Until that moment, it had not really occurred to me — or my mothers, even though one is an ObGyn — that I might have half siblings out there. It makes no sense that we didn’t think about that, because my parents deliberately chose a donor whose sperm had successfully produced at least one live birth, whose sperm had, in a sense, “worked.” I think they were just so focused on thinking about the new family they were creating that they never stopped to think about the implications of the huge, inadvertent social experiment they were joining.

The news about the two kids at camp made me curious to find out if I had half siblings that I did not know about.

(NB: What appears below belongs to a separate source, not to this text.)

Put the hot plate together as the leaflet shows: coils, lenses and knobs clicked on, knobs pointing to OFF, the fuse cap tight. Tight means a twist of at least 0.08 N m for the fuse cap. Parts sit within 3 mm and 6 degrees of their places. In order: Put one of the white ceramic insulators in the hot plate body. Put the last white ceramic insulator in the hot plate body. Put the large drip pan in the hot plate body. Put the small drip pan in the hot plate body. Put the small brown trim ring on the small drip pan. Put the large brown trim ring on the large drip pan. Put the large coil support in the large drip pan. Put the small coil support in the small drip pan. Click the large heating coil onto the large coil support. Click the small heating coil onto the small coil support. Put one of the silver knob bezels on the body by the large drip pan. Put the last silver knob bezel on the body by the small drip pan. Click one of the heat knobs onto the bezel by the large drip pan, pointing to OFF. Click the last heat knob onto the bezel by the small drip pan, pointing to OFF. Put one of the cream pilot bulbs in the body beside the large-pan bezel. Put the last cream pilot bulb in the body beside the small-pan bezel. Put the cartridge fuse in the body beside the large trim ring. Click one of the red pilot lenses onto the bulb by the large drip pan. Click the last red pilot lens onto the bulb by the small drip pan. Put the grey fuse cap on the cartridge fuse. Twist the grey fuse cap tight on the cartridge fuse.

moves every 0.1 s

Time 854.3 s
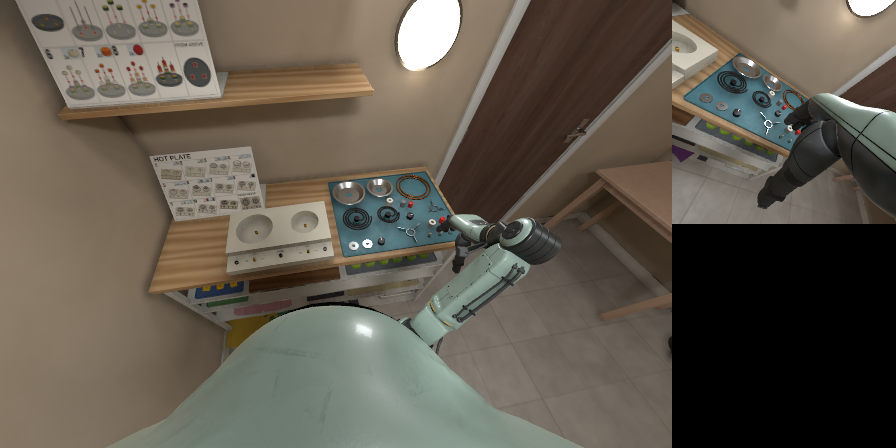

So that same month, last August, when I was 19, I dug up the questionnaire, went to the sibling registry for California Cryobank, the largest sperm bank in the nation, and typed in the donor’s number. I landed on a message board for children of my particular donor and saw about a dozen cryptic user names of various mothers or children who were perhaps hesitant to reveal themselves completely. One jumped out at me — it said jplamb.

I grew up in Oakland, but I spent a semester in high school at a program in New York for kids interested in experiential learning, and one friend I made there, I knew, had two mothers who used a sperm donor to conceive him. His name was Gus Lamb. Right away, I texted him to ask if he had registered on the California Cryobank. He said he had. We exchanged donor numbers, and then we knew: We were half siblings.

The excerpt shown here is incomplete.